不協和音の中に、メロディを感じ、いくつものハーモニーとビートが重なり、SAXがそこをたゆたう。

菊地成孔とペペトルメント・アズカラールのホール公演第5弾、九段会館では3回目になるのかしら。(あとどこだ?有楽町と天王洲か)

この間のクラブハイツ公演は、ピアノが電子だったり、音響よりも雰囲気をとっている感があったけれど、ホールでは音響も、雰囲気もどちらもいい。

イントロのインプロ、おなじみといえばおなじみか。コンガ、ドラムが静かにリズムを刻み、ストリングスがその上に乗る。そして、次の曲へすっと、入っていく。

「野生の思考」から組曲シリーズが演奏され、「南米のエリザベステーラー」からの「京マチコの夜」へとつながる。

一瞬の静寂の中、「はなればなれに」が演奏される。いつもの口上はなし。そして、カヒミ・カリィが紹介もなく(しかし、いつもと同じタイミングで)すっと舞台に現れ曲が終わるのを待つともなく待っている。

この次の瞬間があまりに美しかった。

南博がピアノで一音を奏でた瞬間、その曲が「the Look of Love」であることが伝わった。カヒミ・カリィがそのウィスパーボイスで歌いだす。

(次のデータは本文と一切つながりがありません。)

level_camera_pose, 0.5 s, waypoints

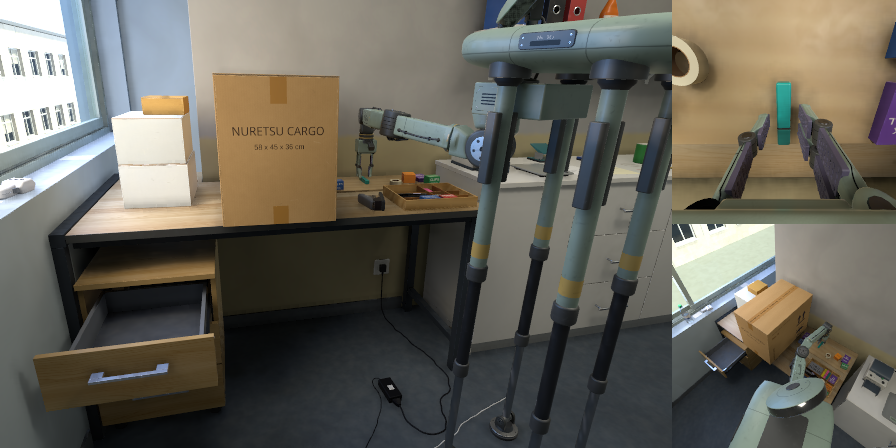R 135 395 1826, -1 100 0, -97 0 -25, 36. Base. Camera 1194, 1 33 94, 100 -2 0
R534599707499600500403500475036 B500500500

そのときの九段会館、きっと菊地成孔のキャッチフレーズである「官能と憂鬱」に多い尽くされていたのではないろうか。

「パリのエリザベステーラー(存在しない)」を朗読し、まだサックスソロが続く中カヒミ・カリィは退場していく、もともと舞台上に女優は存在しなかった、とでも言うがごとく。

「プラザ・レアル」のタメと解放。さまざまなリズムと旋律の中を泳いでいくサックスソロは、デートコースとどこが違うのだろう、と思うほど自由な音だった。

本編の最後は、バンドネオンのソロから、ピアノの印象的なイントロ、そしてその華麗さはまるで没落貴族の葬式であるかのごとき「"ルペ・ベルスの葬儀」

いつもの饒舌なメンバー紹介のあと、カヒミ・カリィとのかみ合わない会話の最後に菊地成孔は
「この曲でカヒミさんとはお別れし、またわれわれだけで、、、旅に出ます」そういって「クレイジー・ヒー・コールズ・ミー」をはじめた。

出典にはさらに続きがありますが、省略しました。